Here is my example code:

import numpy as np
import matplotlib.pyplot as plt

def main():
    # Declare 20-degree polynomial
    coeffs = np.array([0.028582380269090664, -11.07209382330515, 81.98886137780704, -231.55726577581814, 344.8963540923082, -312.0774305574022, 185.36300988588312, -75.58767327080196, 21.660357329823697, -4.380346453954649, 0.6125779086029393, -0.05524029639869697, 0.002489646479713822, 4.159253423505381e-05, -9.927184104751197e-06, 8.634292922740336e-08, 3.278890552085848e-08, -3.350925351280405e-10, -1.1510786631391544e-10, -2.3053456641329463e-13, 3.9927010006271344e-13, 8.499990550259627e-15, -1.2514130885401332e-15, -5.653183054629818e-17, 3.5580325101956145e-18, 2.634844330077943e-19, -1.2086461102288157e-20, -9.772155900613053e-22, 8.336597931160041e-23, -2.286862805703104e-24, 2.2638043801338818e-26], dtype = float)
    y = -5

    # Create polynomial data on interval (0, 17)
    polyDataX = np.linspace(0, 17)
    polyDataY = np.empty(shape = len(polyDataX), dtype = float)

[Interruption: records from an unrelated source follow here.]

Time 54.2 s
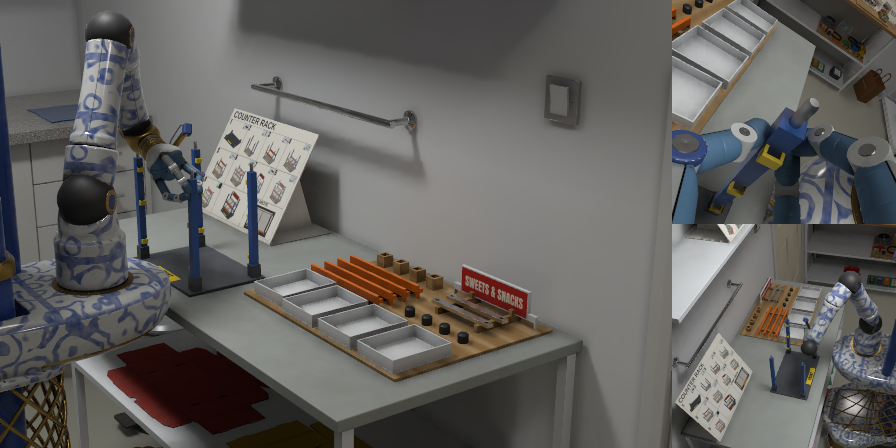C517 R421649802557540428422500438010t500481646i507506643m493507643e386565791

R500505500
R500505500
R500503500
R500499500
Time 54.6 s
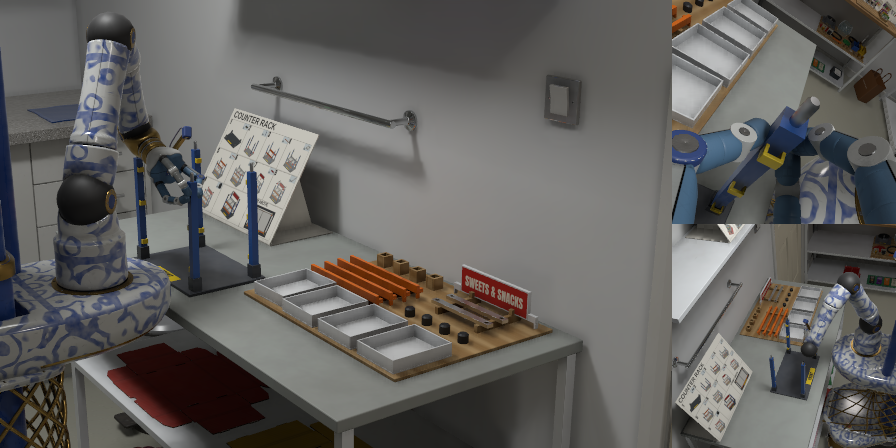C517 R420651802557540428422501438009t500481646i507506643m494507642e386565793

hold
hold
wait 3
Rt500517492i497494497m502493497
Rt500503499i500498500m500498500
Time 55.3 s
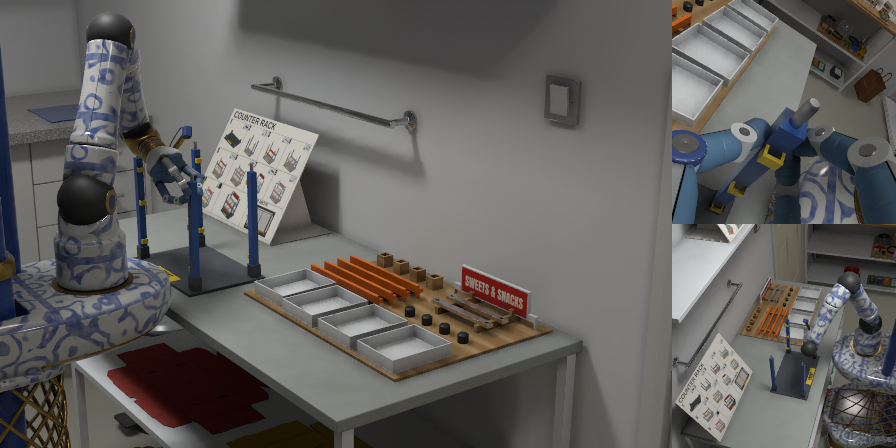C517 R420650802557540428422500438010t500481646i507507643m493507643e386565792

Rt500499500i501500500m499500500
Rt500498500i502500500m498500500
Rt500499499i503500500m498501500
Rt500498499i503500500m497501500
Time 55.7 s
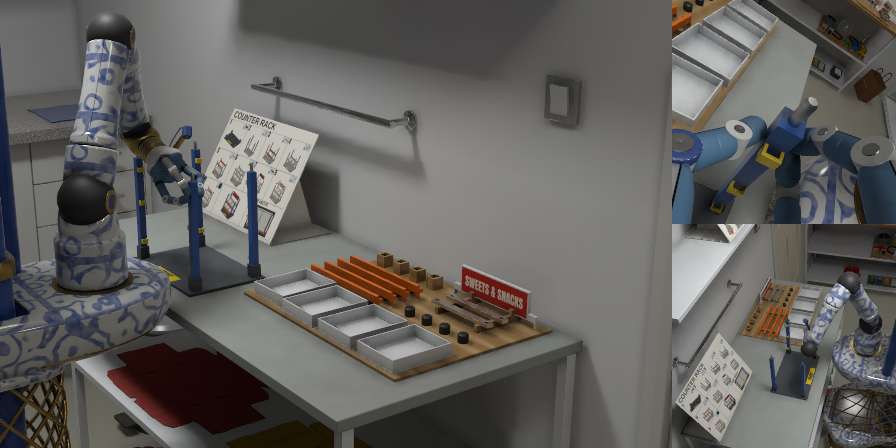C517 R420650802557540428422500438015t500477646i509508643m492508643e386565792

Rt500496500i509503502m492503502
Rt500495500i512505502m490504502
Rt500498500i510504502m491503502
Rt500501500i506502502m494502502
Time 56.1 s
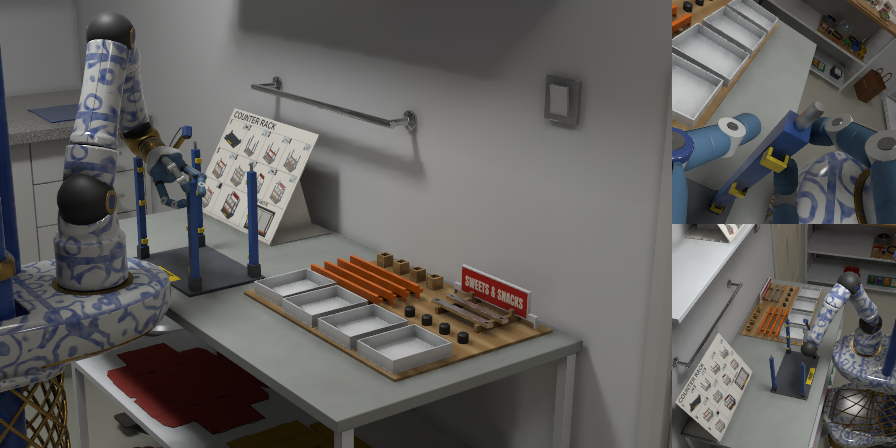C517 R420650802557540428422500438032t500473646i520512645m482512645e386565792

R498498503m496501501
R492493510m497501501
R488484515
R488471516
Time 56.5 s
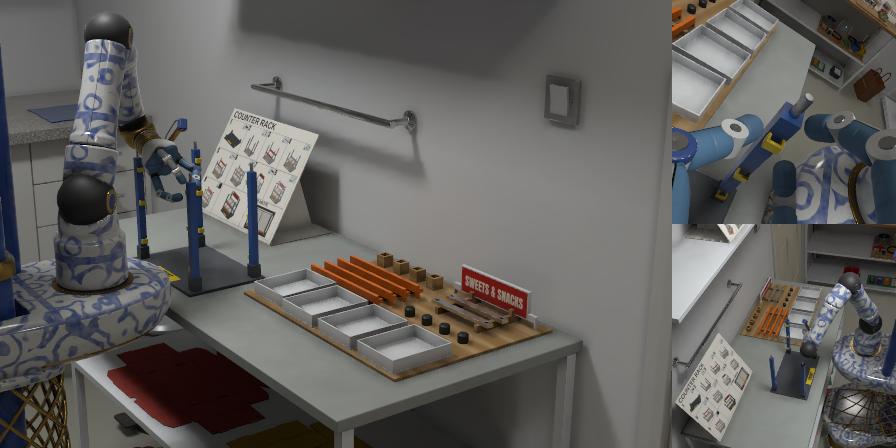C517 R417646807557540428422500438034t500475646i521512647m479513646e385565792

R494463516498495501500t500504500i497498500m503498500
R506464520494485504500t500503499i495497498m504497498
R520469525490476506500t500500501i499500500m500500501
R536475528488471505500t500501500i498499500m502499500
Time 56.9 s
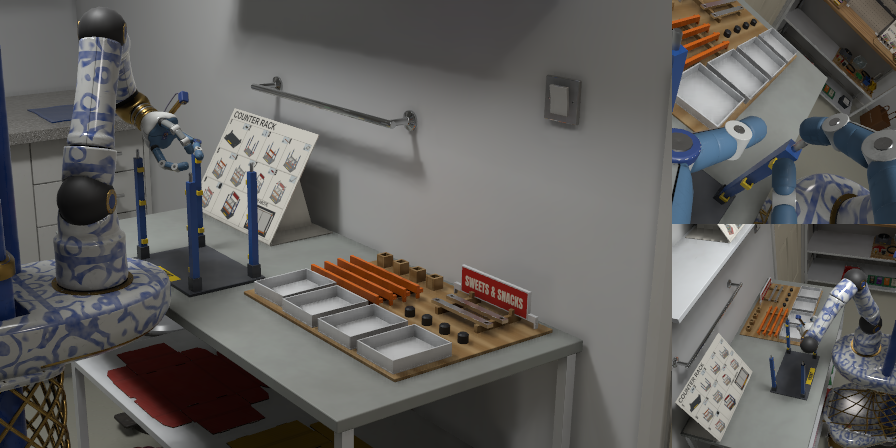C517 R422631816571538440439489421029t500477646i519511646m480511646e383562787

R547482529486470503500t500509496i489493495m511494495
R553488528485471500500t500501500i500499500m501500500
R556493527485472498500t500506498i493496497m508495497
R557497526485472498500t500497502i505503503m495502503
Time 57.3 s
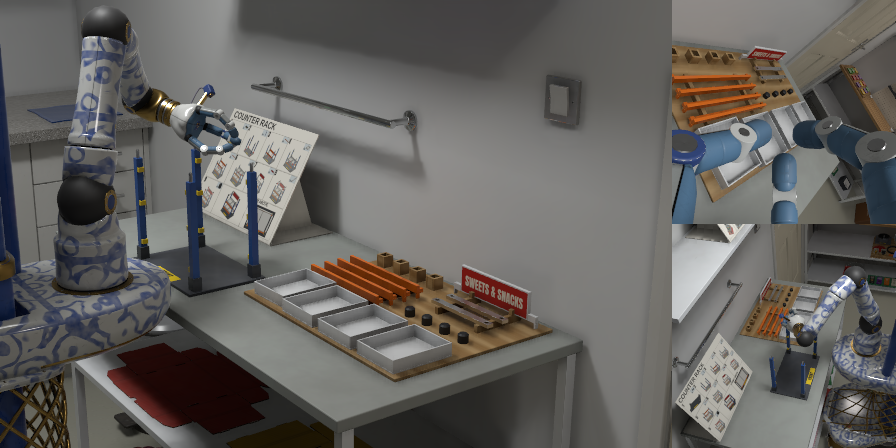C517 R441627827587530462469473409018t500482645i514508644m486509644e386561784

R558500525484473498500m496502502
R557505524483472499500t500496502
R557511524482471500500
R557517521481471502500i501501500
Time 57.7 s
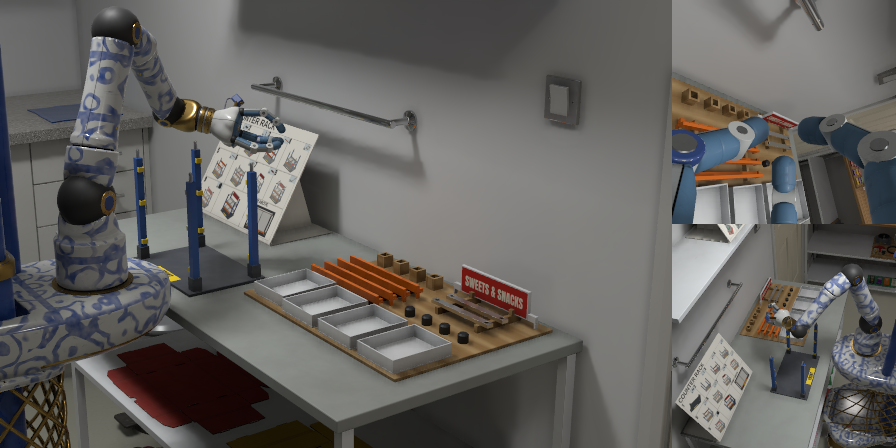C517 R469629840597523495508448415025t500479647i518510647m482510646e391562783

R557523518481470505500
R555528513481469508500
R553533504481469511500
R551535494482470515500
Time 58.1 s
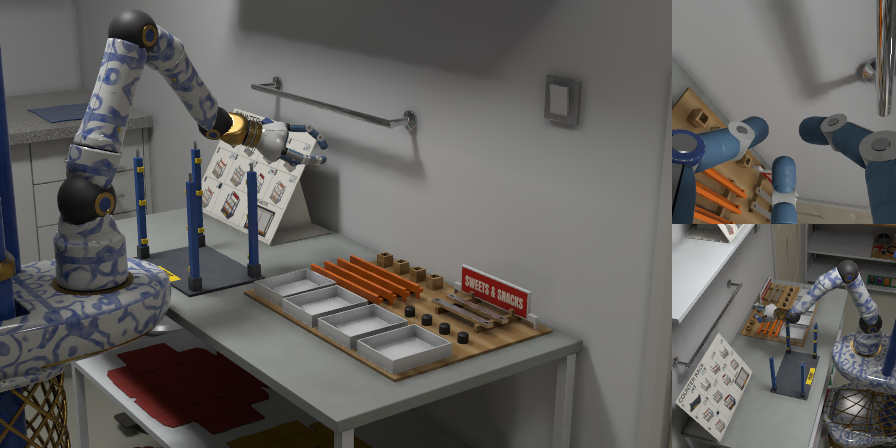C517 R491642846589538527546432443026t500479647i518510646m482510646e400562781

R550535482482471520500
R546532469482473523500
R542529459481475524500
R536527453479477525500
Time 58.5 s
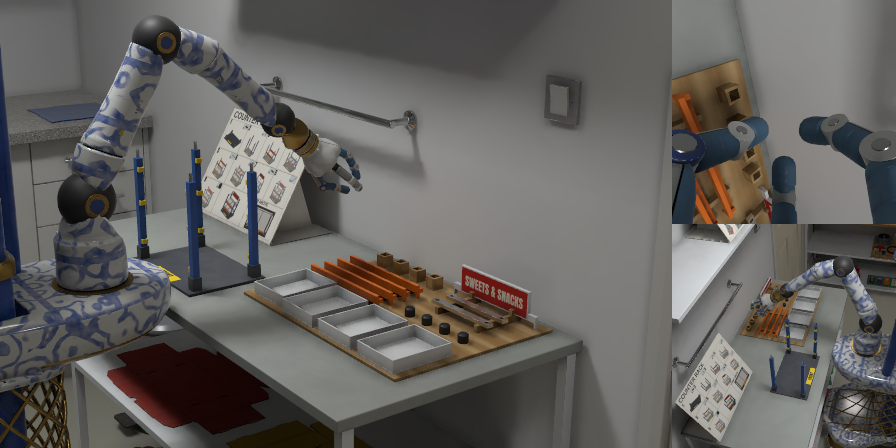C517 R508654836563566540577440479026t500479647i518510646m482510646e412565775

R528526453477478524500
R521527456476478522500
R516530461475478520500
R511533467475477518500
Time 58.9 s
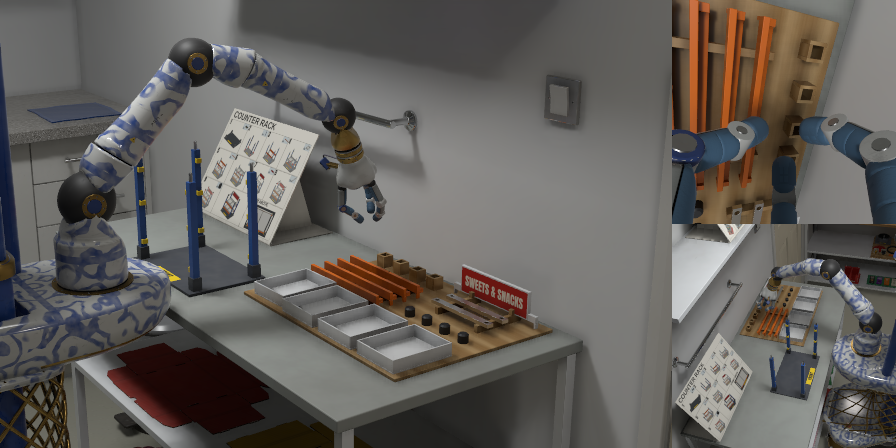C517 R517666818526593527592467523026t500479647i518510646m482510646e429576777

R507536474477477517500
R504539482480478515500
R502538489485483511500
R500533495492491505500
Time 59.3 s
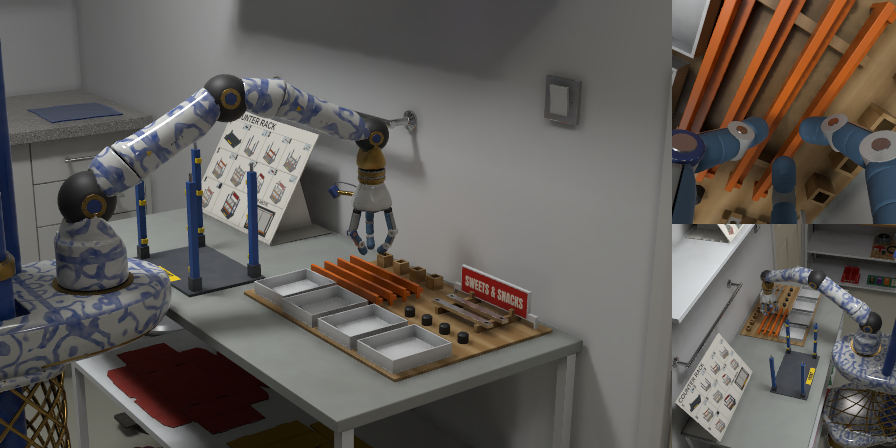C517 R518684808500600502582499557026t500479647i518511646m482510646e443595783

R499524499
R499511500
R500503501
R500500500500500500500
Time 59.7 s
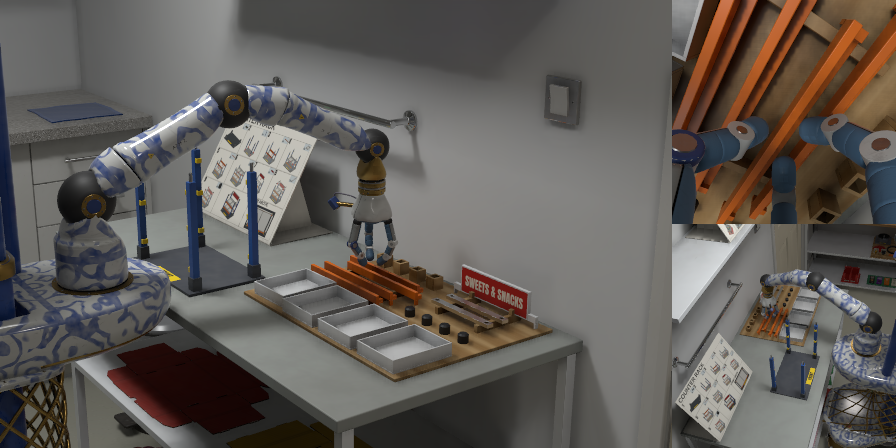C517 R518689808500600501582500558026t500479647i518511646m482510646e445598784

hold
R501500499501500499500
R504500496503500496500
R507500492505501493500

    for i in range(len(polyDataX)):
        polyDataY[i] = 0

        for j in range(len(coeffs)):
            polyDataY[i] += coeffs[j] * pow(polyDataX[i], j)

    # Solve for all real solutions
    coeffs[-1] -= y
    sols = np.roots(coeffs).tolist()
    i = 0

    while (i < len(sols)):
        if (sols[i].imag != 0) or (sols[i].real < 0) or (sols[i].real > 17):
            del sols[i]
            i -= 1
        else:
            sols[i] = round(sols[i].real, 2)

        i += 1

    # Plot polynomial & solutions
    plt.xlim([0, 17])
    plt.ylim([-30, 30])
    plt.plot(polyDataX, polyDataY, color = "gray")
    plt.axhline(y, color = "blue")
    
    for sol in sols:
        plt.axvline(sol, color = "red")

    plt.title("Sols: " + str(sols))
    plt.show()
    plt.close()
    plt.clf()

if (__name__ == "__main__"):
    main()

First I generate a 20-degree polynomial (stored in coeffs), and use the roots function in order to acquire all X-values (stored in sols), at a certain Y-value (stored in y). I subsequently filter out all the imaginary solutions, leaving only the real ones at the desired interval of [0, 17], and I plot the plolynomial, alongside the desired Y-value and found real X-values. I colored the polynomial in gray, the desired Y-value in blue and all the filtered X-values in red.

In the above example, I attempt to acquire all real X-values at a the Y-value of -5. The X-values are listed as [3.92, 1.34, 1.13], which is clearly incorrect according to the generated plot: enter image description here

According to the plot, the actual X-values for a Y-value of -5 should be ~11.2 and ~16.

What am I doing wrong here? Why are the listed solutions from the roots function incorrect here?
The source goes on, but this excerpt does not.